I was alerted to audio texture resynthesis methods by a student of mine who was interested in the collaborative work of researcher Vincent Lostanlen, musician Florian Hecker, and several others [Lostanlen2019] [Lostanlen2021] [Andén2019] [Muradeli2022]. Their efforts are built on an analysis method called “Joint Time-Frequency Scattering” (JTFS) based on the Continuous Wavelet Transform. In an attempt to understand the work better, I binged a wavelet transform textbook, [1] implemented a simplified version of JTFS-based resynthesis, and and briefly exchanged emails with Lostanlen. His helpful answers gave me the impression is that while JTFS is a powerful analysis technique, resynthesis was more of a side project and there are ways to accomplish similar effects that are more efficient and easier to code without compromising too much on musicality.

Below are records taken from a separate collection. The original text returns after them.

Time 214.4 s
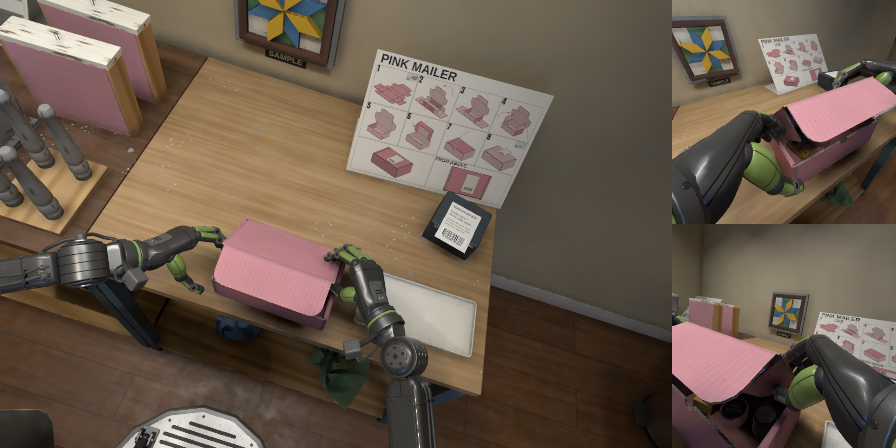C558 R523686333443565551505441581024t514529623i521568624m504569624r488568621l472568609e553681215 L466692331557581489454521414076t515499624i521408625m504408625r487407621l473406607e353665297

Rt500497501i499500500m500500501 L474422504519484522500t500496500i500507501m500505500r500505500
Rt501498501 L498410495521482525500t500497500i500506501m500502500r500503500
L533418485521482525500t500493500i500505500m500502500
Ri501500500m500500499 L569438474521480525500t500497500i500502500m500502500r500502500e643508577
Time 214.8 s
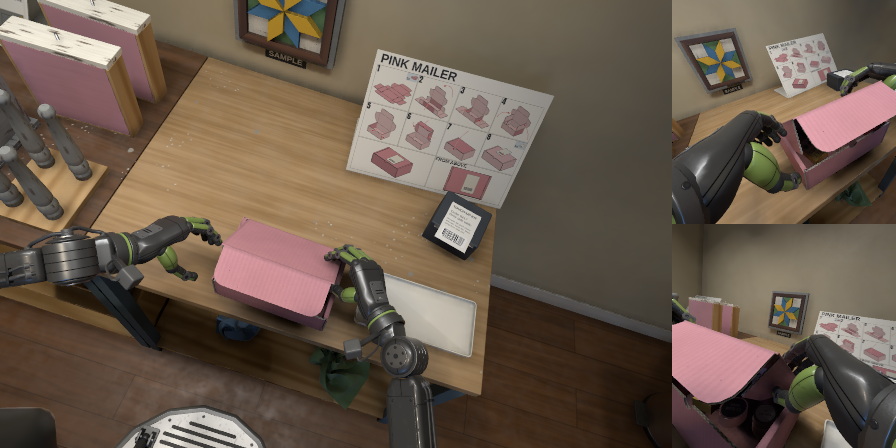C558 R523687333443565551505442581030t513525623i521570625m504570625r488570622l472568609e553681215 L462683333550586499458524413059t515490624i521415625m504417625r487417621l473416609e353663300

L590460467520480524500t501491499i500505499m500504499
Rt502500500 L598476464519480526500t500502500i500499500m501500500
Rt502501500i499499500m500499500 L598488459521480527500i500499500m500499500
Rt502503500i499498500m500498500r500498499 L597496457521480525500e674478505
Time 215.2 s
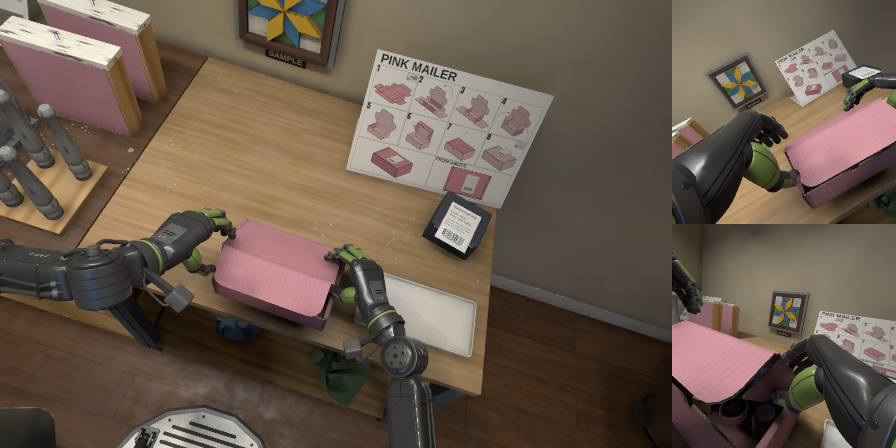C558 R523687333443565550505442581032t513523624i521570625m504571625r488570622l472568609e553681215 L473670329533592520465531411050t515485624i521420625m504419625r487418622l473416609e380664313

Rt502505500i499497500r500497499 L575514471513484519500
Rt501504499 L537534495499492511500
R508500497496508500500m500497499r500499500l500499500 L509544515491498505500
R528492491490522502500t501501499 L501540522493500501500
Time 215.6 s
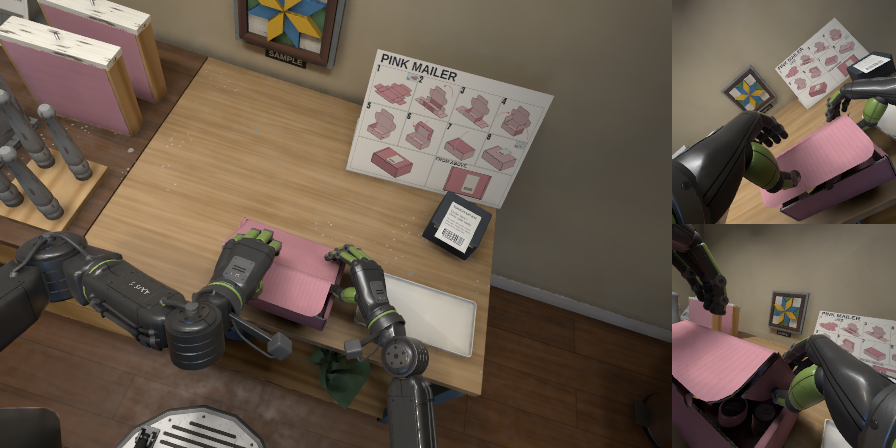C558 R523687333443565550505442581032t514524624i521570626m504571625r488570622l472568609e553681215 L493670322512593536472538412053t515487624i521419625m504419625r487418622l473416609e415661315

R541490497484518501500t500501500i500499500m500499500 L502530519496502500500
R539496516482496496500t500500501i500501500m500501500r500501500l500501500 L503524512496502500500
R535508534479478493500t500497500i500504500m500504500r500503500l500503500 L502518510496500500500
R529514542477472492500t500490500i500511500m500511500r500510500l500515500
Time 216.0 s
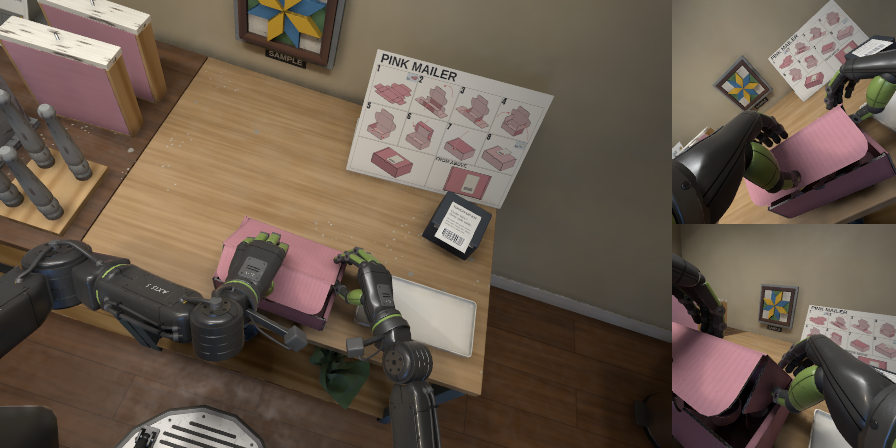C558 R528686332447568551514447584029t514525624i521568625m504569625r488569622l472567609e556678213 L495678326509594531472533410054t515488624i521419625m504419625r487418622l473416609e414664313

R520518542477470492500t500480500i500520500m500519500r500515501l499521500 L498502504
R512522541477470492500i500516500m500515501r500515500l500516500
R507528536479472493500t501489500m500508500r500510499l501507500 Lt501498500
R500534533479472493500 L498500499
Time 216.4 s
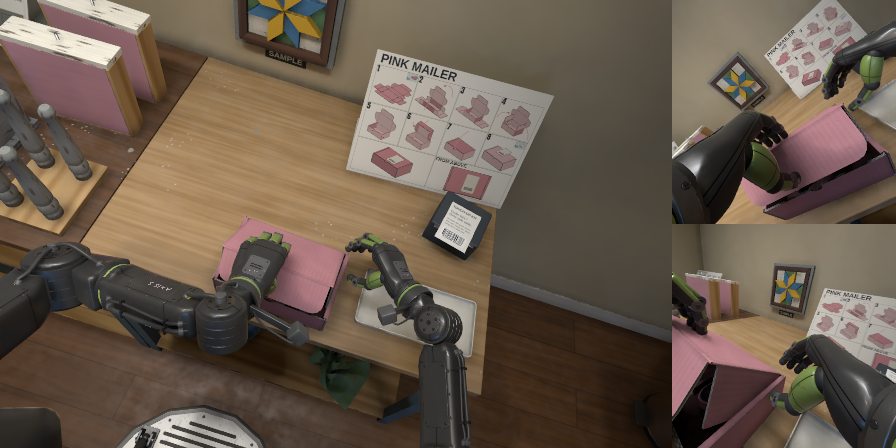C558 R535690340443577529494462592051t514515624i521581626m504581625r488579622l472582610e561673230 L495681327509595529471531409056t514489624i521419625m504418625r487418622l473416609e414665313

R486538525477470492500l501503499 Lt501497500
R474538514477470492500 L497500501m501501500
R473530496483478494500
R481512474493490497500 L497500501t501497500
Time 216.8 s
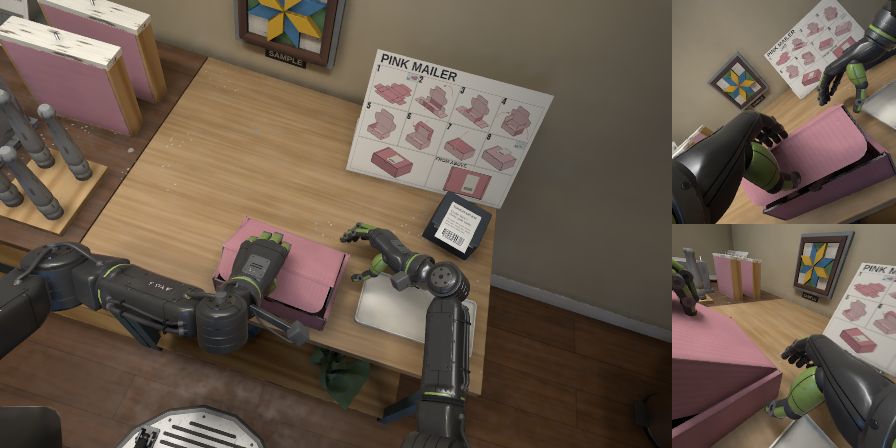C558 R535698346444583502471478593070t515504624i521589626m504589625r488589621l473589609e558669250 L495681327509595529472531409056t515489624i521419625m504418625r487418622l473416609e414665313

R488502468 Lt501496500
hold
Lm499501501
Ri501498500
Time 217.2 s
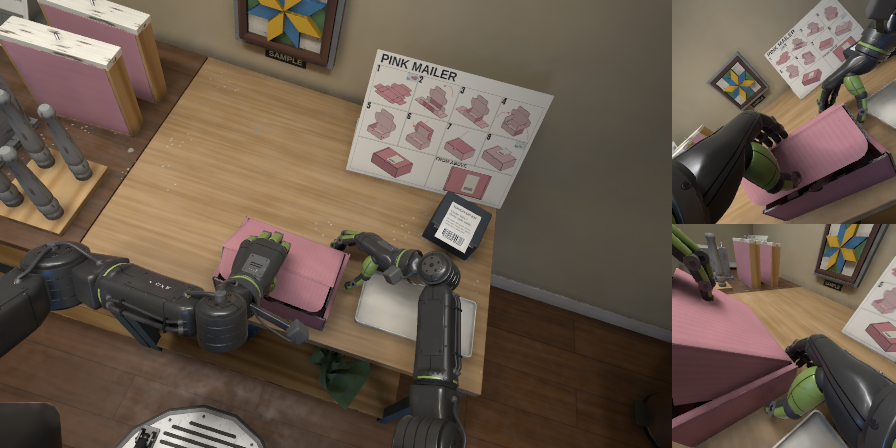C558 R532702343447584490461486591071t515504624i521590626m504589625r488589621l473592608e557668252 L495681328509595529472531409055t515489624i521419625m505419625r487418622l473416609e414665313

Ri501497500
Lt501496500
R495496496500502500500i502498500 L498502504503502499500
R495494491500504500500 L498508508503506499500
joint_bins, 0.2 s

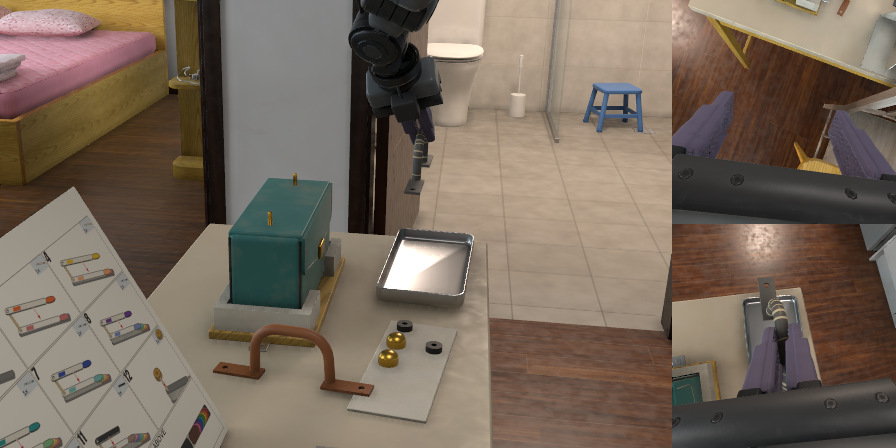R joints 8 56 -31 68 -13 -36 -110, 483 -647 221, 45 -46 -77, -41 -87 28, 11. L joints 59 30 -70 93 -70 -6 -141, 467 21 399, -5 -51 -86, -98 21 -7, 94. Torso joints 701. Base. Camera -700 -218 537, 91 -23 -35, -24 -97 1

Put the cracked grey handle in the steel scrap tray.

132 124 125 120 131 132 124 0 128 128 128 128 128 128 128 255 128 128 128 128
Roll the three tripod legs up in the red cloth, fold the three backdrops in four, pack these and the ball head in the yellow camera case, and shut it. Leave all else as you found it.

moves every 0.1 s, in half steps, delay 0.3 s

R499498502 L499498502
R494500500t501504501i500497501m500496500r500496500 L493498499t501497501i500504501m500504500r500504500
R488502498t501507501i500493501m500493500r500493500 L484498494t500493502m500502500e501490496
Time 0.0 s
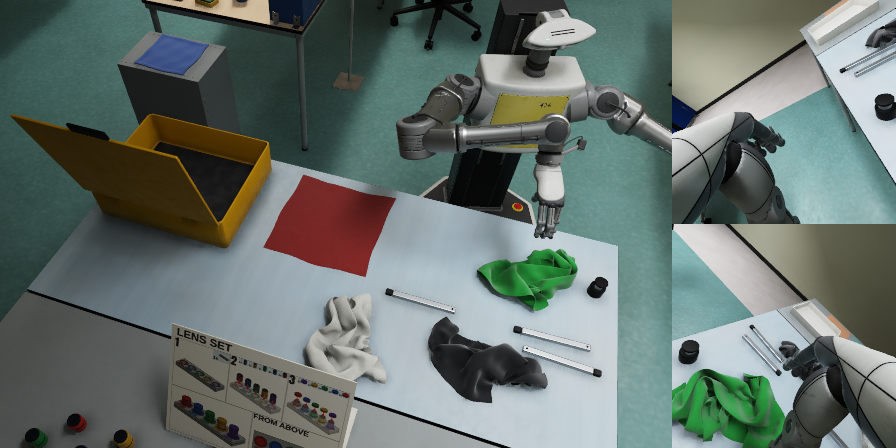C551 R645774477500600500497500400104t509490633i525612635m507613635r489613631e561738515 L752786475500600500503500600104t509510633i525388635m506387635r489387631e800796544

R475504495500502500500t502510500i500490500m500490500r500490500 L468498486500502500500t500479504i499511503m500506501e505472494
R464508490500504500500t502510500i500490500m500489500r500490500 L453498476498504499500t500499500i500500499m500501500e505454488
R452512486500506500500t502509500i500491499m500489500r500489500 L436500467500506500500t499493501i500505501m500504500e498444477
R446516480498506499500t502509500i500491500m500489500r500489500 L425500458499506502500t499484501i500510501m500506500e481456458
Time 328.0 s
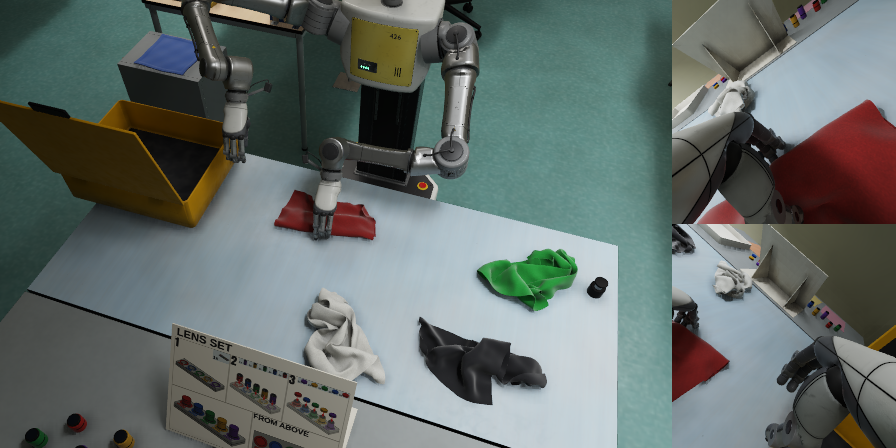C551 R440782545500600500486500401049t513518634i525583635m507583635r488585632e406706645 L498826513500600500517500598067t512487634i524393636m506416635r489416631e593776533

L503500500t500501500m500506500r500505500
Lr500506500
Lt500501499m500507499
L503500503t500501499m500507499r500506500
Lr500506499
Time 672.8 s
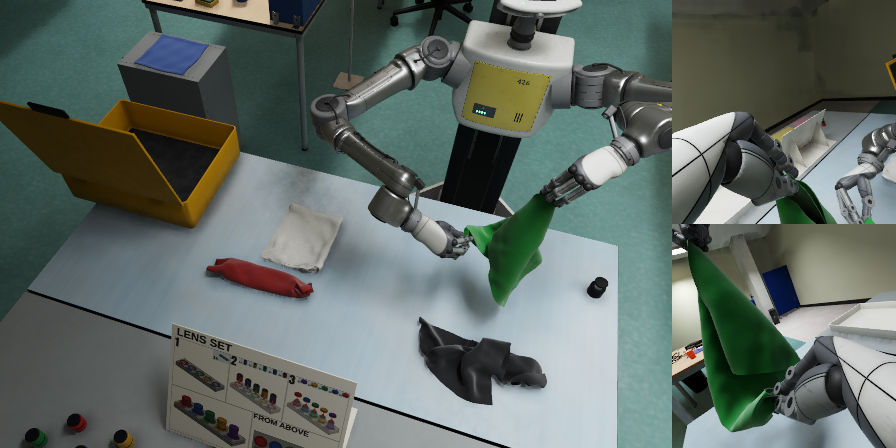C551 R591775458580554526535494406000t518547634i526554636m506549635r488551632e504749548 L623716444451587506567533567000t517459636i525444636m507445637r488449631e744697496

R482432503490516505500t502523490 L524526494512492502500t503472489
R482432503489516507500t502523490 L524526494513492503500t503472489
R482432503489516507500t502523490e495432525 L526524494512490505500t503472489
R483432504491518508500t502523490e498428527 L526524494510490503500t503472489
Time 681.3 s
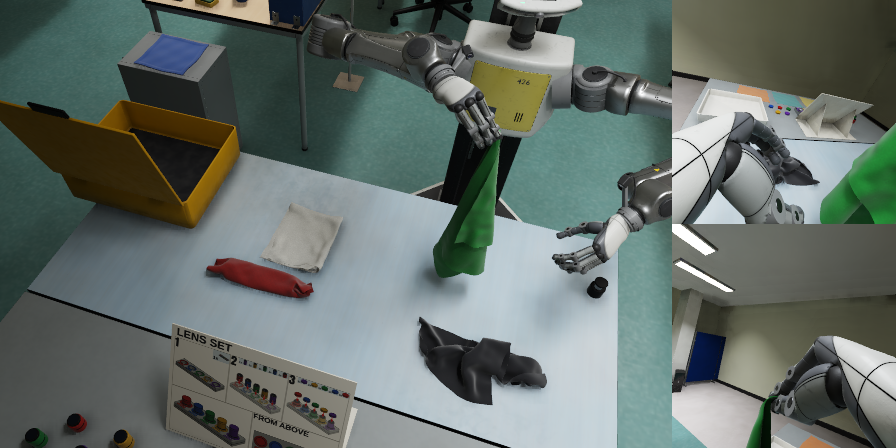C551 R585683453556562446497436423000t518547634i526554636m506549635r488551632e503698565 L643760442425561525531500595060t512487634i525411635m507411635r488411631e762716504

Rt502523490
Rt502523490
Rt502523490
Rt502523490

Audio texture resynthesis has some history in computer music literature [Schwartz2010], and some researchers have used resynthesis to help understand how the human brain processes audio [McDermott2011].

After some experimentation with these methods, I found that it’s not too hard to build a simple audio texture resynthesizer that exhibits clear musical potential. In this blog post, I’ll walk through a basic technique for making such a system yourself. There won’t be any novel research here, just a demonstration of a minimum viable resynthesizer and my ideas on how to expand on it.

Algorithm

The above-mentioned papers have used fancy techniques including the wavelet transform and auditory filter banks modeled after the human ear. However, I was able to get decent results with a standard STFT spectrogram, then using phase reconstruction to get time-domain audio samples. The full process looks like this:

Compute a magnitude spectrogram \(S\) of the time-domain input signal \(x\). A fairly high overlap is advised.
Compute any number of feature vectors \(F_1(S),\, F_2(S),\, \ldots,\, F_n(S)\) and define their concatenation as \(F(S)\).
Initialize a randomized magnitude spectrogram \(\hat{S}\).
Use gradient descent on \(\hat{S}\) to minimize the error \(E(\hat{S}) = ||F(S) - F(\hat{S})||\) (using any norm such as the squared error).
Use phase reconstruction such as the Griffin-Lim algorithm on \(\hat{S}\) to produce a resynthesized signal \(\hat{x}\).

The cornerstone of making this algorithm work well is that we choose an \(F(S)\) that’s differentiable (or reasonably close). This means that the gradient \(\nabla E\) can be computed with automatic differentiation (classical backpropagation). As such, this algorithm is best implemented in a differentiable computing environment like PyTorch or Tensorflow.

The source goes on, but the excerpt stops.